आईएसएसएन: 2329-8731
Lim CL, Wong PS, Pereirasamy L, Ang PP, Leong KN and Chow TS
Isoniazid preventive therapy (IPT) is a recommended strategy by World Health Organization (WHO) for prevention of active TB infection in people living with HIV. However, data on feasibility and outcome of IPT in Asia are limited. We conducted a retrospective study of 242 HIV patients in Penang who were commenced on IPT between 2011 and 2014, at two HIV specialist clinics in Penang General Hospital and Seberang Jaya Hospital. We evaluated the outcome of IPT in terms of completion rate, adverse events and incidence of active TB. A total of 193 (81.1%) patients completed 6 months of IPT. Patients receiving concurrent highly active antiretroviral therapy (HAART) had significantly higher IPT completion rate (86.1%) compared to those who were not on HAART (67.7%). Major reasons for non-completion were adverse events (21/45) and defaulting from follow-up (17/45).
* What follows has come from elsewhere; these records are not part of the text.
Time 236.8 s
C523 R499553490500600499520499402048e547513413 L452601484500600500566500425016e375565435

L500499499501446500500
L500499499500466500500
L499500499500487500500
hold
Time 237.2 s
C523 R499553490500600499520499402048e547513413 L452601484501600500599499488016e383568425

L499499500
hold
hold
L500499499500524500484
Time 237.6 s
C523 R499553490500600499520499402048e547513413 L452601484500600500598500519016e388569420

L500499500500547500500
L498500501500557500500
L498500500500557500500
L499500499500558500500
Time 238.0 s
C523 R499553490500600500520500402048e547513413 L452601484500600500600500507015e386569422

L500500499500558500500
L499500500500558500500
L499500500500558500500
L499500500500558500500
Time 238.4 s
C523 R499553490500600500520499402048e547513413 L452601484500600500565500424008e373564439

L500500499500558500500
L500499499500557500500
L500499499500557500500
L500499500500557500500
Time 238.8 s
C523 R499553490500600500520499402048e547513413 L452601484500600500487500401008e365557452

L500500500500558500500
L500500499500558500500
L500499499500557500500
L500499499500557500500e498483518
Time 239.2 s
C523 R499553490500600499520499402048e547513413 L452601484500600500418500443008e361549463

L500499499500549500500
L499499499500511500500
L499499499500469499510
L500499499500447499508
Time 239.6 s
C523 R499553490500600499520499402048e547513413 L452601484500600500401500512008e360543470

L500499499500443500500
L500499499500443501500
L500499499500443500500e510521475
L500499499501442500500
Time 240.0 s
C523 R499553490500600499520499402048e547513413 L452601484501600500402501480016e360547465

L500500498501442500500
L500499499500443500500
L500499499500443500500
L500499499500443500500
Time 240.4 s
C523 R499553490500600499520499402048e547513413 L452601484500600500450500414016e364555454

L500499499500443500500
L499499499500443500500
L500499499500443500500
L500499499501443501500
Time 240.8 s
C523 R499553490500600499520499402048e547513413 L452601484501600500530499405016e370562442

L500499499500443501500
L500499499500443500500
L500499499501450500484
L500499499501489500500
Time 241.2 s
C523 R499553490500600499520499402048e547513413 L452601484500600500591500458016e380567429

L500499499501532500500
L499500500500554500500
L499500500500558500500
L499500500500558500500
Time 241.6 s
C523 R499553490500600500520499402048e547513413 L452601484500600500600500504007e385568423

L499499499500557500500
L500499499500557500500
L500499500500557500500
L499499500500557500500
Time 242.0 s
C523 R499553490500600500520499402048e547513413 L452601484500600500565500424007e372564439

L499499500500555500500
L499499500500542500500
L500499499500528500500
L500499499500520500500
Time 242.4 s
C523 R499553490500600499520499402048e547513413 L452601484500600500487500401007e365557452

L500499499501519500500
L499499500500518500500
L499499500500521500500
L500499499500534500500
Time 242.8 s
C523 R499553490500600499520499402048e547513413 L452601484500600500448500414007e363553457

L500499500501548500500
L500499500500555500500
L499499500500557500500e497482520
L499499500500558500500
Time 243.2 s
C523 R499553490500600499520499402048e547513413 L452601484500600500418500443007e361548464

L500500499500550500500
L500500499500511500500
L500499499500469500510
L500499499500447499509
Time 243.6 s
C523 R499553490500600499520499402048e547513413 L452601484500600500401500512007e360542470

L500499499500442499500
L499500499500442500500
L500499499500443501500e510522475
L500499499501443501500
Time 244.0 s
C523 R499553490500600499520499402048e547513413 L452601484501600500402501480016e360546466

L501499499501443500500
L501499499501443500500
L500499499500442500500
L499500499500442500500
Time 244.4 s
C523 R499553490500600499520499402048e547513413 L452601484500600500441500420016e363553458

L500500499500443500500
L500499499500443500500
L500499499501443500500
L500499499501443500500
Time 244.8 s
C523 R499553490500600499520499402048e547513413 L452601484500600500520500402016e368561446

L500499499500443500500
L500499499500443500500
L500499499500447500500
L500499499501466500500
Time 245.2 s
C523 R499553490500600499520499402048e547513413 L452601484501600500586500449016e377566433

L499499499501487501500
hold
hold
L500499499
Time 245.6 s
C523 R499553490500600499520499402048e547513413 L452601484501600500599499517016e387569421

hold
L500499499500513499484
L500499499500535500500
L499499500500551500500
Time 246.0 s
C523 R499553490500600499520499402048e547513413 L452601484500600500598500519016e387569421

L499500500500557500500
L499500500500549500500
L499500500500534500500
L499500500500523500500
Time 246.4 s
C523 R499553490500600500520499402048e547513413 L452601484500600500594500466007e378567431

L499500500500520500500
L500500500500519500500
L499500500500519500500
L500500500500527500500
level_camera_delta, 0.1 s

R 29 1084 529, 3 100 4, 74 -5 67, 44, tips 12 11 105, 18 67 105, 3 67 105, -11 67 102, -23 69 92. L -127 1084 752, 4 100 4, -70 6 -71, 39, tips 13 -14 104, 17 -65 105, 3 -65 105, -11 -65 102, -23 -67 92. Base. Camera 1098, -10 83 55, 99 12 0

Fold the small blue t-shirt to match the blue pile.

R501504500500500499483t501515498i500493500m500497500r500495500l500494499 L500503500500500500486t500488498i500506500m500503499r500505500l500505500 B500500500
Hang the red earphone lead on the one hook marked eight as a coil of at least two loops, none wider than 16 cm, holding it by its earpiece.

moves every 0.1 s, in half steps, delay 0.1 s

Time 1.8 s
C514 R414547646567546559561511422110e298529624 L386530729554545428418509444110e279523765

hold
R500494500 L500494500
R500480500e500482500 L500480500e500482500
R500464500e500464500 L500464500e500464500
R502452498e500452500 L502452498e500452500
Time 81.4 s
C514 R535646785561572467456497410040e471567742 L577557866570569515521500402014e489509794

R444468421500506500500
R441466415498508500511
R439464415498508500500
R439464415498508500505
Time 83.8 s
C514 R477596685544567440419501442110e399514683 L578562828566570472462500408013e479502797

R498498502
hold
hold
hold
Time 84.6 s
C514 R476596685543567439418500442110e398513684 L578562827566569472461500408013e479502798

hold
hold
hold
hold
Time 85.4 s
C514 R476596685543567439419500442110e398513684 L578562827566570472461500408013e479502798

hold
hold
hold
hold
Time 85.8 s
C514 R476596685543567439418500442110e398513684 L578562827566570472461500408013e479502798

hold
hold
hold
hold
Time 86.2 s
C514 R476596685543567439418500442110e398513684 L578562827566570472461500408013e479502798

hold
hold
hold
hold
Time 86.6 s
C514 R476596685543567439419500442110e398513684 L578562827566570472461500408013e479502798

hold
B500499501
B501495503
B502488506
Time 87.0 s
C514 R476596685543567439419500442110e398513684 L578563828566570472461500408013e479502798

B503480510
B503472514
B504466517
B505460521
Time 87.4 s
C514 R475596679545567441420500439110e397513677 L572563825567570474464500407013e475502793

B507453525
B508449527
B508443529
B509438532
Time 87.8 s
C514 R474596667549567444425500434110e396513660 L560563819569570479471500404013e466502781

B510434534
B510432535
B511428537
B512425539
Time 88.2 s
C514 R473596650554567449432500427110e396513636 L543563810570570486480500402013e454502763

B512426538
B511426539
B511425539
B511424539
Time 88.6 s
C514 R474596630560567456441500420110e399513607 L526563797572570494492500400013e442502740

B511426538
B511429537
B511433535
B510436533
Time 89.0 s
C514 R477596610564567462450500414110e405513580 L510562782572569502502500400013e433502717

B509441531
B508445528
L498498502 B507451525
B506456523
Forty patients (18%) developed adverse events, including hepatotoxicity (8.56%) and rash (5.41%). The risk factors for hepatotoxicity were Hepatitis B/C co-infection and alanine transaminase above the upper limit of normal at baseline. None of our patients who received IPT developed active TB up to 1 year of follow-up. IPT is feasible and relatively safe. Coadministration of IPT with HAART does not compromise safety or compliance.